By Andrew Bell

Cover Blurb:

As the bloody conflict of World War One finally ends, in the remote Oxfordshire village of Great Tew, a mother grieves and the dead walk in the night. It’s 1919 and Claire Spense, the Dowager Lady Langford, is waging a furious campaign against government plans to bury the British war dead in France. She lost a son at Cambrai and wants his body back at their ancestral home in Great Tew. When a demobbed soldier is found hanging in a tree, the local doctor isn’t convinced it is suicide and, aided by the village constable and Lady Langford’s shell-shocked youngest son, she sets out to discover the truth. But Edward Spense is still haunted by the events at Passchendaele that led to his breakdown. In fact he thinks he might be going insane. Then, to his horror, his mother asks the impossible of him… As Edward is forced to confront his past, the investigators begin to search for a cunning and dangerous murderer, hiding in an ancient landscape where the old religion still holds sway, and nothing is quite what it seems. Inspired by a remarkable true story, The Ghosts of Passchendaele is a supernatural crime thriller set in an isolated English village at the end of the First World War.

The Ghosts of Passchendaele By Author Frederick Petford – Book Review

“Dedicated to the old places, and to those who still know how to find them.”

The story has been described as Downton Abbey with ghosts. But I think that description does not
give Frederick Petford’s WW1 period ghost story quite the justice it deserves.

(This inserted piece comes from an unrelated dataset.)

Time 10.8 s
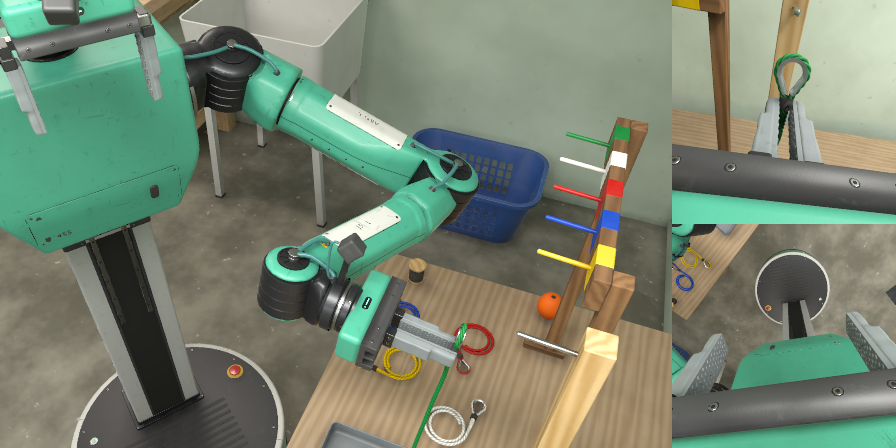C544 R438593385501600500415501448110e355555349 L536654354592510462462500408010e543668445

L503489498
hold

Ghosts of Passchendaele is Book One in the Great Tew supernatural mystery series, which will have fans of Sir Arthur Conan Doyle’s Sherlock Holmes’ fiction, salivating.

“I’m not asking you to believe it all, but I wanted you to understand that there is another dimension in life.”

Fred Petford manages to weave a ghost story, murder mystery, and the terrors of WW1 with The Ghosts of Passchendaele, a brilliant and engrossing book that I have awarded 4 stars.